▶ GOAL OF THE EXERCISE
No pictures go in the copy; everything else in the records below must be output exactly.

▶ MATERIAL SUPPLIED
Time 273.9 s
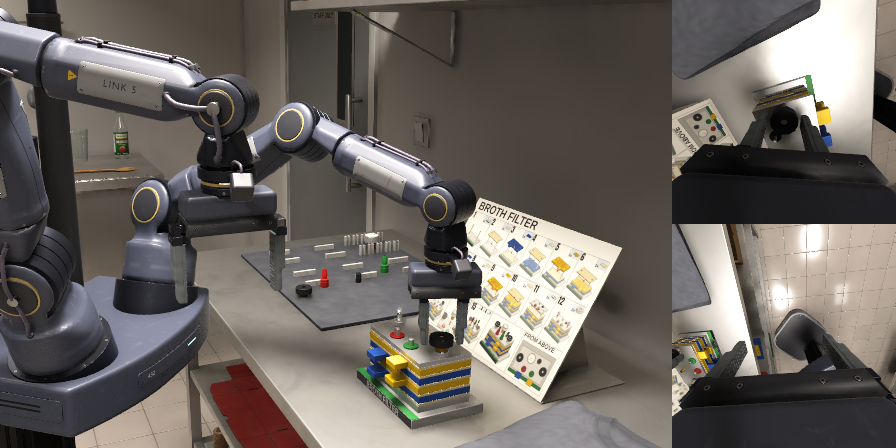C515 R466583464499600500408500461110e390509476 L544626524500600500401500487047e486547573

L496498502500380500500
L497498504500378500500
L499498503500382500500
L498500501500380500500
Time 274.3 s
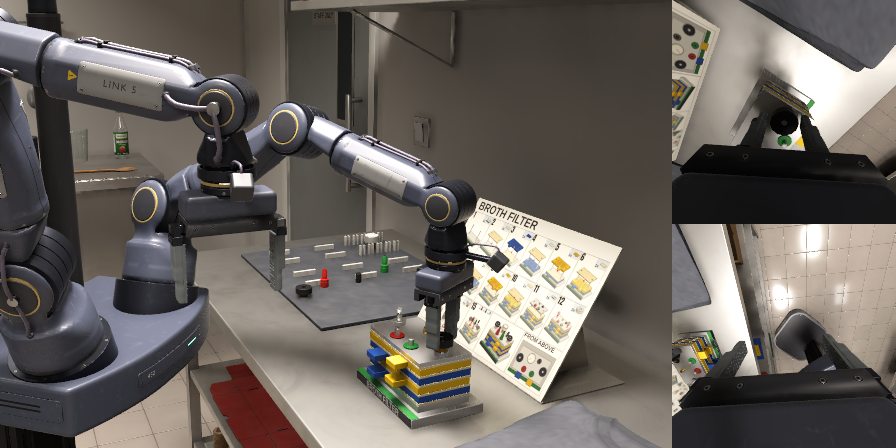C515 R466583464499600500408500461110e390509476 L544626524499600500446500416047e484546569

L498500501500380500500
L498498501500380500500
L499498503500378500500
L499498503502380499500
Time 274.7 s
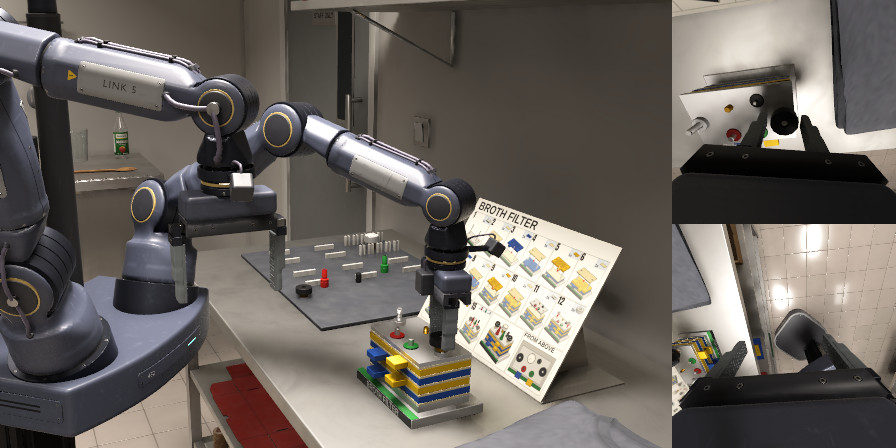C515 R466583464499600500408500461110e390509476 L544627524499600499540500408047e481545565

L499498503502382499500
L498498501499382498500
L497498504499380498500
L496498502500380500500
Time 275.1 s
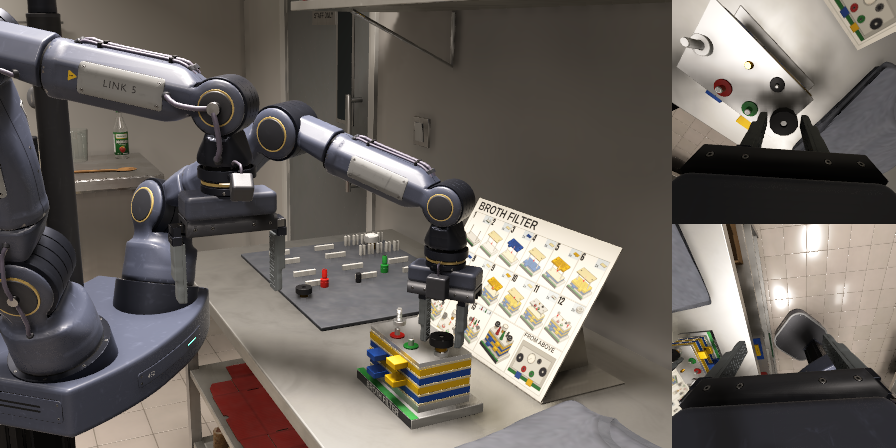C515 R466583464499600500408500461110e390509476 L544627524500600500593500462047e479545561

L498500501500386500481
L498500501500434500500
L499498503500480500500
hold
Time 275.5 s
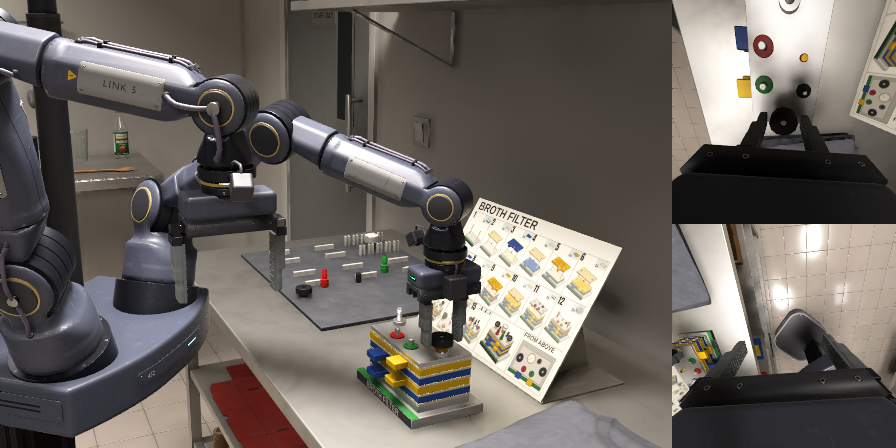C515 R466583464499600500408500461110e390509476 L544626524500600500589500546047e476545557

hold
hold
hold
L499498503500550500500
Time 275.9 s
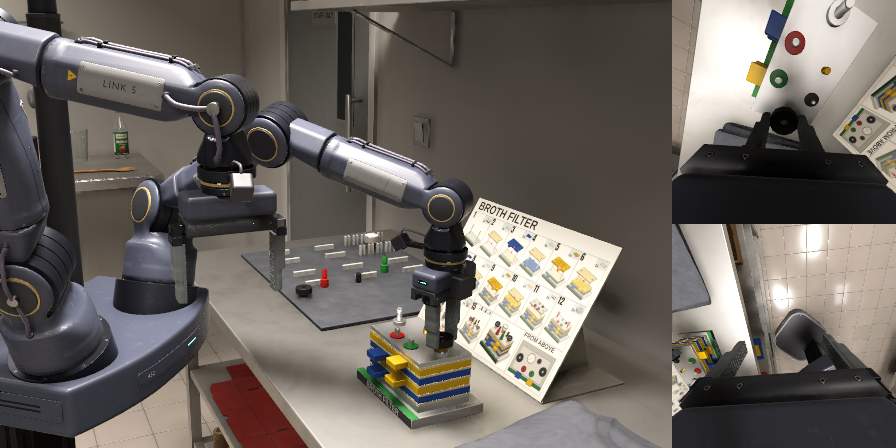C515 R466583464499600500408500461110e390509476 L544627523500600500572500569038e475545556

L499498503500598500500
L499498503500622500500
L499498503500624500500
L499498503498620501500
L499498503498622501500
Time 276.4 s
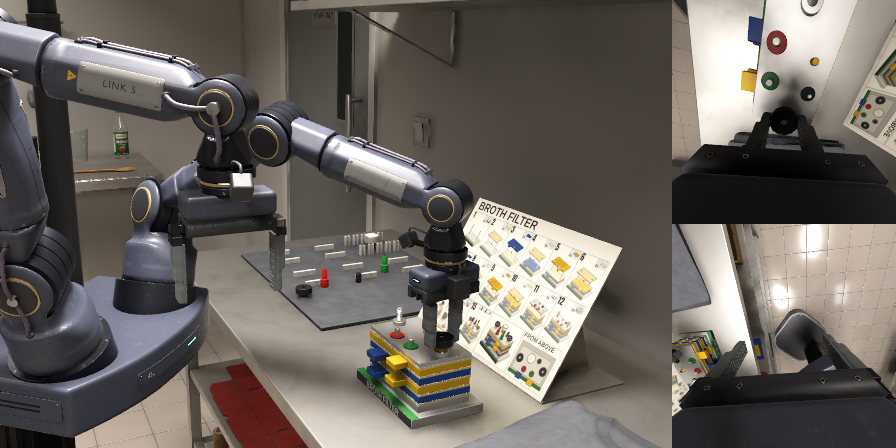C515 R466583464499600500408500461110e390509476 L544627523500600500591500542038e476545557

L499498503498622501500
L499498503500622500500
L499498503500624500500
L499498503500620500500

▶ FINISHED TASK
Time 273.9 s
C515 R466583464499600500408500461110e390509476 L544626524500600500401500487047e486547573

L496498502500380500500
L497498504500378500500
L499498503500382500500
L498500501500380500500
Time 274.3 s
C515 R466583464499600500408500461110e390509476 L544626524499600500446500416047e484546569

L498500501500380500500
L498498501500380500500
L499498503500378500500
L499498503502380499500
Time 274.7 s
C515 R466583464499600500408500461110e390509476 L544627524499600499540500408047e481545565

L499498503502382499500
L498498501499382498500
L497498504499380498500
L496498502500380500500
Time 275.1 s
C515 R466583464499600500408500461110e390509476 L544627524500600500593500462047e479545561

L498500501500386500481
L498500501500434500500
L499498503500480500500
hold
Time 275.5 s
C515 R466583464499600500408500461110e390509476 L544626524500600500589500546047e476545557

hold
hold
hold
L499498503500550500500
Time 275.9 s
C515 R466583464499600500408500461110e390509476 L544627523500600500572500569038e475545556

L499498503500598500500
L499498503500622500500
L499498503500624500500
L499498503498620501500
L499498503498622501500
Time 276.4 s
C515 R466583464499600500408500461110e390509476 L544627523500600500591500542038e476545557

L499498503498622501500
L499498503500622500500
L499498503500624500500
L499498503500620500500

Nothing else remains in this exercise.